The DNA match would be the most significant break yet in the attempt by authorities to tie Rodriguez, a convicted rapist, to Sjodin's disappearance. Hill said investigators tested blood from Rodriguez's car against DNA taken from Sjodin's toothbrush. He described the blood in the car as a small amount.

Hill confirmed a media report that the trunk of Rodriguez's car had been extensively cleaned before his arrest.

Searchers found Sjodin's shoe near the Red Lake River after she disappeared, Hill said.
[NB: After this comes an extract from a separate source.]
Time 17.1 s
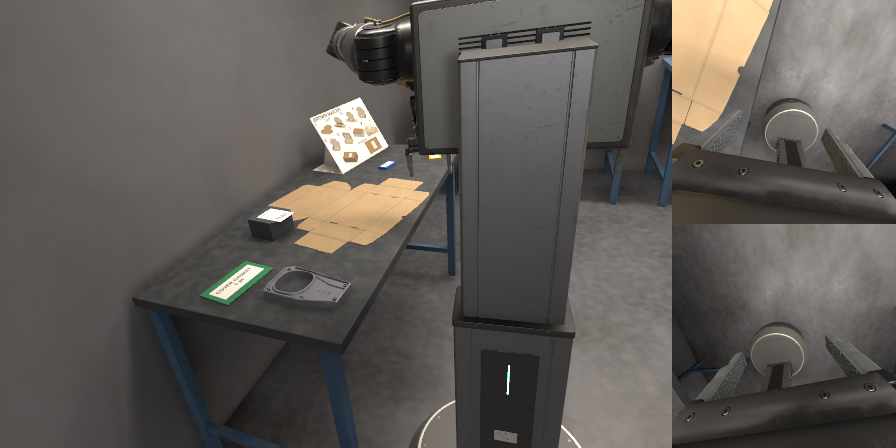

Divers have searched the river thoroughly, and don't believe the body is there, he said.

The shoe, identified by a college roommate of the 22-year-old Sjodin, is the only piece of clothing recovered so far, Hill said.

An affidavit unsealed later Tuesday revealed some new information, reports CBS News Early Show National Correspondent Jon Frankel:

  • Blood on the inside of the passenger side rear window and on the rear seat of Rodriguez's car was a match to the DNA sample.
  • A black folding, lock-blade knife was observed in the trunk — "It was a 4-inch folding knife that had a serrated edge on it," said Hill — that matches a sheath found next to Sjodin's car in the mall parking lot the night she disappeared.
  • Rodriguez says he went to a movie that night not far from the mall, but officers determined the movie "was not being shown at any theatre near the Columbia Mall."
Hill, the Grand Forks County sheriff, said Rodriguez sat down and fell asleep during a search of his house.

"If I had police walking around in my house I wouldn't be snoozing," Hill said.

Rodriguez has a history of attempted kidnapping with adult women, and has used a weapon in at least one assault. Rodriguez was released from a Minnesota prison in May after serving 23 years for an attempted abduction in 1979.

Frankel reports that, despite the grim announcement from the sheriff, the search will continue. The governors of Minnesota and North Dakota have agreed to send in the National Guard this weekend to help find Sjodin.

"It may refocus the areas that we concentrate in," said Sven Sjodin. "But other than searching, no, it really hasn't changed anything."